El Código de Ética de las Obligaciones para con los Deudores y Público en General de la Asociación de Profesionales en Cobranza y Servicios Jurídicos (Apcob) establece que estas empresas puedan llamar a los deudores desde las 6 de la mañana hasta las 11 de la noche, situación que es avalada por la Comisión Nacional para la Defensa de los Usuarios de los Servicios Financieros (Condusef), instancia que ratificó dicho manifiesto en mayo pasado.
En octubre de 2006 la Condusef y Apcob firmaron un convenio de colaboración para que las empresas de cobranza llevaran a cabo los cobros a los deudores de las firmas financieras bajo estricto apego a Derecho y basadas en principios profesionales, tecnológicos y éticos. Para el cumplimiento de dicho convenio, la asociación estableció un Código de Ética que, de acuerdo con la Condusef, debe ser referente obligado para las prácticas de cobranza y en mayo pasado, ambos grupos ratificaron dicho convenio.
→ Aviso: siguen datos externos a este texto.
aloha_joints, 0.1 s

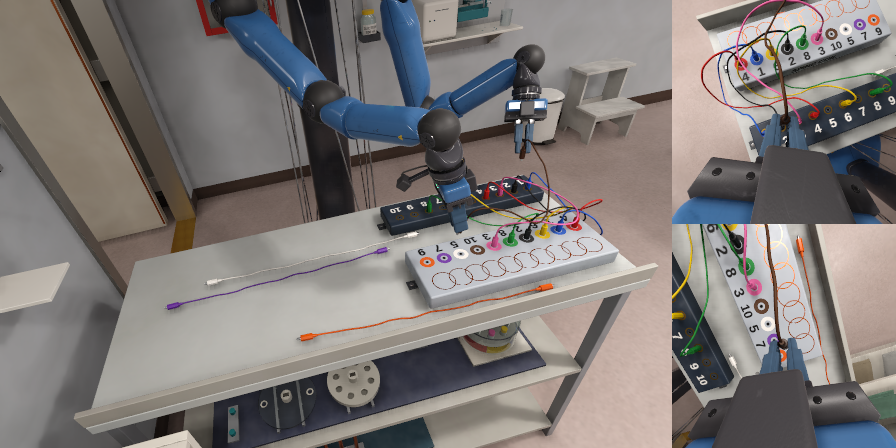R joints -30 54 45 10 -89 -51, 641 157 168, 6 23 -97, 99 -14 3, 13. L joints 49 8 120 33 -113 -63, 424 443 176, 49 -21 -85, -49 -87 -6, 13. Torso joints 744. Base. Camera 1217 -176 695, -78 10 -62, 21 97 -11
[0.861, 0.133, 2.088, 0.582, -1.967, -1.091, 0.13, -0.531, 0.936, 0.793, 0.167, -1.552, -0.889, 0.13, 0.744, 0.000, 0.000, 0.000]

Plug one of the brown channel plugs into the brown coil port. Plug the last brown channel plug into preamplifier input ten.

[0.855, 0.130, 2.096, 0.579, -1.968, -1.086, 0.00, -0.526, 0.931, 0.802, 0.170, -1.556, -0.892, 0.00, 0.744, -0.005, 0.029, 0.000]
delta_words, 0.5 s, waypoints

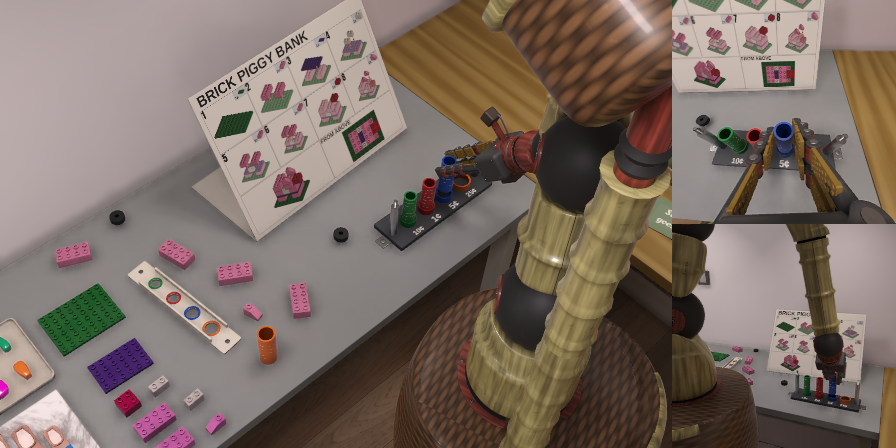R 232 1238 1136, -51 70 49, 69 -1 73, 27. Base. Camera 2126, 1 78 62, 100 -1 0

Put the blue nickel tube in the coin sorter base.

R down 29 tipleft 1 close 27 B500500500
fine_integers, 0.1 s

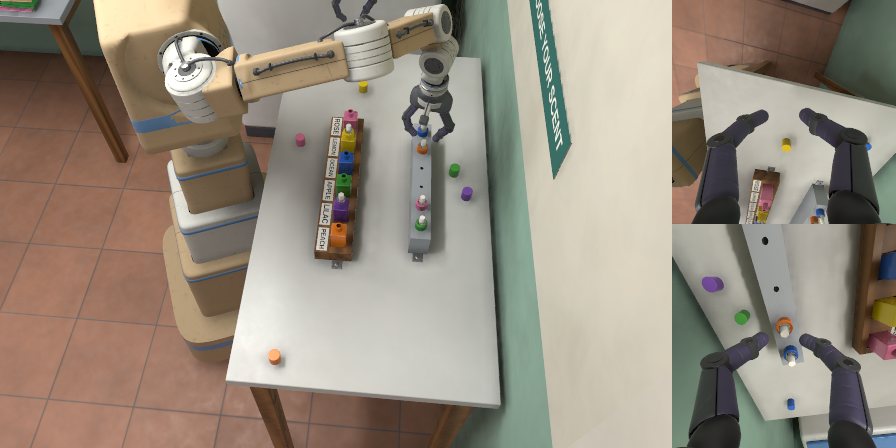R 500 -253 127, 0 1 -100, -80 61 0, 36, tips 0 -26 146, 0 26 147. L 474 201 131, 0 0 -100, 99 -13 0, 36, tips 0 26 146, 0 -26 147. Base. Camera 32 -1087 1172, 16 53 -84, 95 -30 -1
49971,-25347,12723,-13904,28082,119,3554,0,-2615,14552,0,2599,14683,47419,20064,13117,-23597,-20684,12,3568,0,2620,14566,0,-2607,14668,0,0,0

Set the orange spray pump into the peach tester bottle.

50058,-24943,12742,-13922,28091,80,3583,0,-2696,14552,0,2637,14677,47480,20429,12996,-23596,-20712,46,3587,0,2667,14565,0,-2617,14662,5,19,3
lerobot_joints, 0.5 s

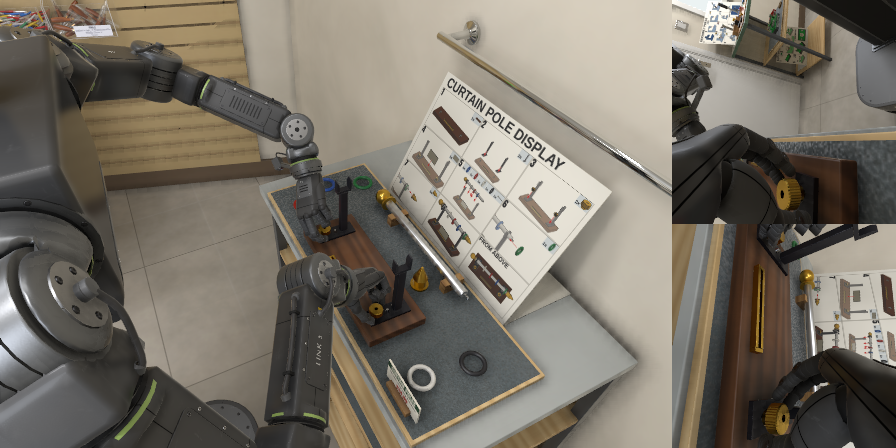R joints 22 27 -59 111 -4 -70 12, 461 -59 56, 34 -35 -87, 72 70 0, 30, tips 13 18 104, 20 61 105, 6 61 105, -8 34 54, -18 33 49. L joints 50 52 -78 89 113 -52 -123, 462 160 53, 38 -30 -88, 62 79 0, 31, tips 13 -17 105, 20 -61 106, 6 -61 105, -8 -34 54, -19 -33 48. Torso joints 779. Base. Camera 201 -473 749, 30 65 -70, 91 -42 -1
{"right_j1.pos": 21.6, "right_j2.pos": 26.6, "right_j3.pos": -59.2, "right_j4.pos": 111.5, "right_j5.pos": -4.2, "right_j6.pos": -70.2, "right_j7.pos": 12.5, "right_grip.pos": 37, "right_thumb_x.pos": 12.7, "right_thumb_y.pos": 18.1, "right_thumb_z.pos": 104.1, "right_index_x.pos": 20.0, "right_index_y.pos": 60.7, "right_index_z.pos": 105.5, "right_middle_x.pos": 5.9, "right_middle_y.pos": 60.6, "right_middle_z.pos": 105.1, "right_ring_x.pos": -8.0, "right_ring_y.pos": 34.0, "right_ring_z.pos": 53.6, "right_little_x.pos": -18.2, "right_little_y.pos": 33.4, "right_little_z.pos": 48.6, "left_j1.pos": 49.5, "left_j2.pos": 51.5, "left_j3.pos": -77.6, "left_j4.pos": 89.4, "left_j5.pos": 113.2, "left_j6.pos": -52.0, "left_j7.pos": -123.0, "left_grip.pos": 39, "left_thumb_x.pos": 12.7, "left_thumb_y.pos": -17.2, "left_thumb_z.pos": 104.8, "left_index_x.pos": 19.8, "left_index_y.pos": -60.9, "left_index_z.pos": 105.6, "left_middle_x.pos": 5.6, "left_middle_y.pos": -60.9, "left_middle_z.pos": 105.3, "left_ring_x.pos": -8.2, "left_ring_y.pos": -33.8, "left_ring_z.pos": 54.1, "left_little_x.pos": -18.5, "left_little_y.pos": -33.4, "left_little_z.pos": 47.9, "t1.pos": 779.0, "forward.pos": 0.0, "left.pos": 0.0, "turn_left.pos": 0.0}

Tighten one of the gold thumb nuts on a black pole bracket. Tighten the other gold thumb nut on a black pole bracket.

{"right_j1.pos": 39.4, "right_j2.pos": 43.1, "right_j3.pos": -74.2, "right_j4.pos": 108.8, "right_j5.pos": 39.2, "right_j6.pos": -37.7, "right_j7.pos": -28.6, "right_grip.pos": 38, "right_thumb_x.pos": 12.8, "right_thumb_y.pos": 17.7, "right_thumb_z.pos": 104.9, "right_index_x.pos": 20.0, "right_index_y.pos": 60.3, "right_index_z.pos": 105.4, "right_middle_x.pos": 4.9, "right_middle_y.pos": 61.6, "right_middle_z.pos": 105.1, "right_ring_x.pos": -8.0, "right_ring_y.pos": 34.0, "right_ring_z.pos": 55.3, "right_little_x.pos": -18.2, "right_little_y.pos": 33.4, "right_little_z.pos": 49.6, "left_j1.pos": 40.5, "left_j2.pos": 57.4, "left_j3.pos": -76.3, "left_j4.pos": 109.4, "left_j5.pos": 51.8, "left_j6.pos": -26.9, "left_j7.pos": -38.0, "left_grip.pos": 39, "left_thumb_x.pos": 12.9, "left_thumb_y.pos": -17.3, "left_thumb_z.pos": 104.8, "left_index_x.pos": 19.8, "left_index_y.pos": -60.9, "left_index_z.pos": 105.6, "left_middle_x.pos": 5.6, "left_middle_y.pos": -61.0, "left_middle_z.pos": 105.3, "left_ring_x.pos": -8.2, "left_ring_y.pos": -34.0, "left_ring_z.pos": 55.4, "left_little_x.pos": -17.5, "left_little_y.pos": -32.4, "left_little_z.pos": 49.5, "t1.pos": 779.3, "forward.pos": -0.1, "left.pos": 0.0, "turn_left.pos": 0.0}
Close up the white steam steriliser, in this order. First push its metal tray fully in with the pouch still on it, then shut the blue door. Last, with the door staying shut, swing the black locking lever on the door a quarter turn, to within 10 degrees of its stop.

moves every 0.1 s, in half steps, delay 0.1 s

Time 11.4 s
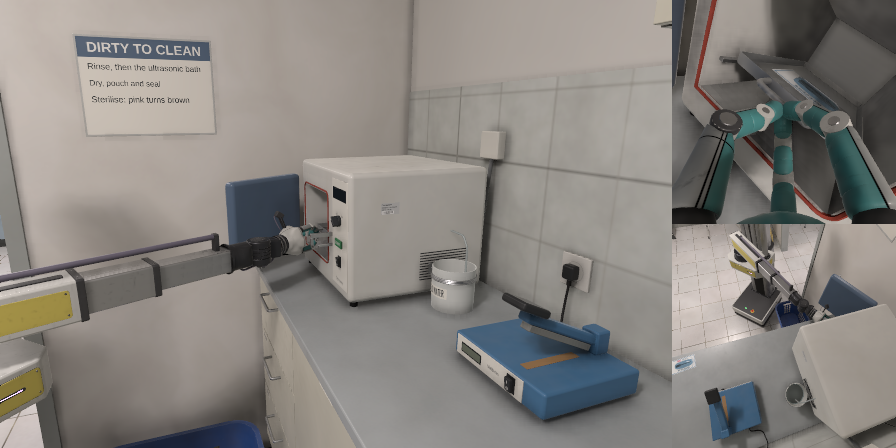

Sin embargo, en el artículo tercero del código establece que las empresas de cobranza no deben “establecer contacto con los deudores en horarios y lugares que resulten inadecuados para el cobro. Se consideran adecuadas las comunicaciones que ocurran a partir de las 6 de la mañana hasta las 11 de la noche hora local del domicilio del deudor”. Además de que este es un periodo amplio, el documento no establece restricciones para los fines de semana.
Para el delegado de la Condusef en Puebla, Iñigo Ocejo Rojo, el código es un avance importante, porque en él las empresas se comprometen a evitar el uso de lenguaje obsceno o de palabras altisonantes al establecer comunicación con el deudor, sus familiares, amigos o compañeros de trabajo, ya que las comunicaciones telefónicas deberán hacerse con la finalidad de negociar el pago de las deudas y no con la intención de molestar o amenazar a los deudores o a las personas que atiendan dichas llamadas.
Destacó que en el artículo quinto del código se establece que no se podrán hacer publicaciones, tales como “lista negra de deudores”, y tampoco establecer registros especiales distintos a los que prescriben las leyes para hacer del conocimiento general la negativa de pago de los deudores, mientras que el séptimo señala que no se debe engañar al deudor con el argumento de que al no pagar su deuda comete delito sancionado con privación de la libertad, ni hacerle creer con falsos escritos de demanda o de notificaciones judiciales que se ha iniciado un juicio en su contra.
El gran problema es que a los despachos les urge recuperar los adeudos porque es un negocio millonario, por lo que el usuario debe identificar a la empresa que lo está amenazando para denunciarla ante la asociación (www.apcob. com.mx) o establecer una denuncia formal por amenazas, remarcó Ocejo Rojo. A nivel nacional la línea total de crédito al consumo es de 240 mil millones de pesos; los bancos tienen 7 por ciento de cartera vencida y se tardan alrededor de año y medio para venderla a las empresas de cobranza.